Não será surpresa se, em breve, o novo papa
promover o seu primeiro consistório, elevando ao cardinalato bispos e
arcebispos dos cinco continentes (e talvez até padres e leigos, os chamados
“cardeais in pectore”, que não são de conhecimento público).
Tal iniciativa deverá incluir o atual arcebispo
do Rio de Janeiro, dom Orani Tempesta. Paira certa incongruência no fato de a
arquidiocese carioca não ter, há anos, cardeal titular, como há em São Paulo.

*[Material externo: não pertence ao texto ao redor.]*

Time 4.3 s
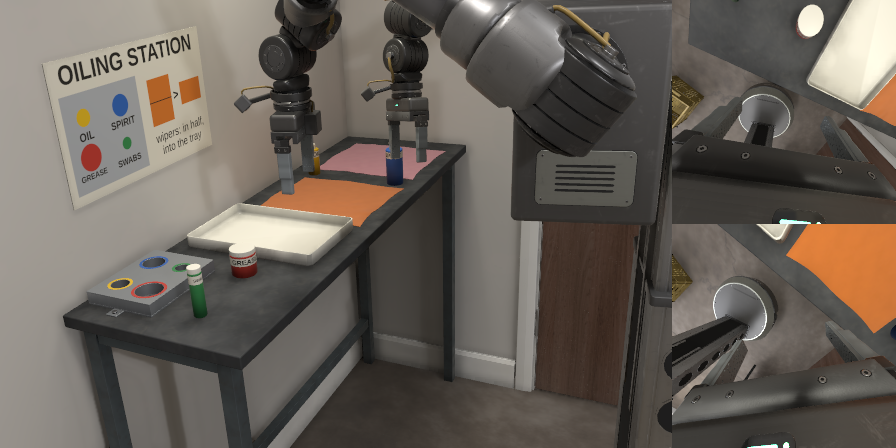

Sobretudo considerando que o Rio acolherá, em julho próximo, a Jornada Mundial
da Juventude, à qual o novo pontífice estará presente.
A imagem da Igreja Católica está manchada, hoje,
por escândalos sexuais e falcatruas financeiras. Não se espere do novo papa
atitudes ousadas enquanto Bento XVI lhe fizer sombra na área do Vaticano. Mas
seria uma irresponsabilidade o papa Francisco não abrir, no interior da Igreja,
o debate sobre a moral sexual.
Nesse tema, são muitas as questões a serem
aprofundadas, a começar pela seleção dos candidatos ao sacerdócio. Já há uma
instrução de Roma aos bispos para que não sejam aceitos jovens notoriamente
afeminados – o que me parece uma discriminação incompatível com os valores
evangélicos. Equivale a impedir o ingresso na carreira sacerdotal de candidatos
heterossexuais dotados de uma masculinidade digna de Don Juan.

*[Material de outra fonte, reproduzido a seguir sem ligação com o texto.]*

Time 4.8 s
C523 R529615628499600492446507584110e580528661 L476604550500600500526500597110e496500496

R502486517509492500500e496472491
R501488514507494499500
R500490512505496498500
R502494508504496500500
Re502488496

O problema não é questão de aparência, e sim de
vocação. Se a Igreja pretende ampliar o número de padres terá que,
necessariamente, retomar o padrão dos seus primeiros séculos e distinguir
vocação ao sacerdócio de vocação ao celibato.

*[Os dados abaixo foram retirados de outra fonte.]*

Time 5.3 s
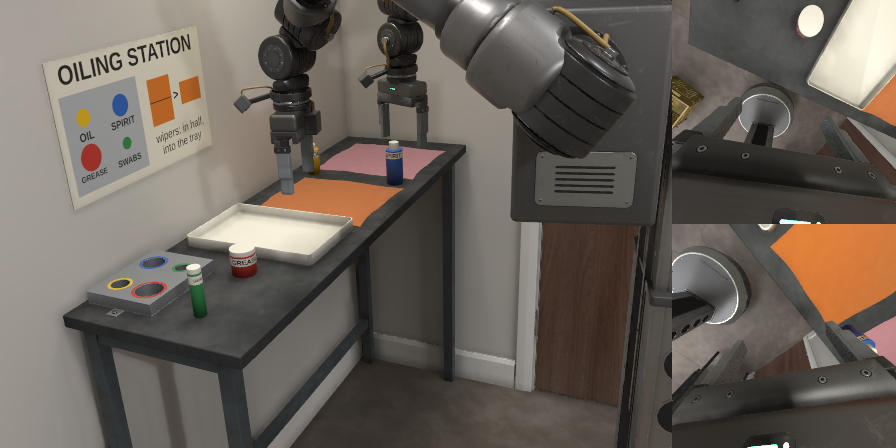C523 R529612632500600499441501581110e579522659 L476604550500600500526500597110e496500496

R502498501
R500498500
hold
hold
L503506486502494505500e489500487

Aqueles que se sentem em condições de se abster
de vida sexual (já que apenas aos anjos é dado prescindir da sexualidade) devem
abraçar a via monástica, religiosa, ainda que alguns se tornem sacerdotes para
o serviço comunitário. Já ao clero diocesano seria facultado escolher a vida
matrimonial, como ocorre hoje nas Igrejas ortodoxa e anglicana, e com os
pastores de Igrejas protestantes.
O caminho mais curto e mais sábio seria o papa
admitir a reinserção de padres casados no ministério sacerdotal. Eles são
milhares. No mundo, calcula-se cerca de 100 mil; no Brasil, 5 mil. Muitos
gostariam de voltar ao serviço pastoral com direito a administrar sacramentos e
celebrar missa.
A medida mais inovadora seria permitir o acesso
de mulheres ao sacerdócio. Não há precedente na história da Igreja, exceto em
países socialistas onde, clandestinos, bispos despreparados ordenaram mulheres
cujo sacerdócio, ao vir à lume, não foi reconhecido por Roma.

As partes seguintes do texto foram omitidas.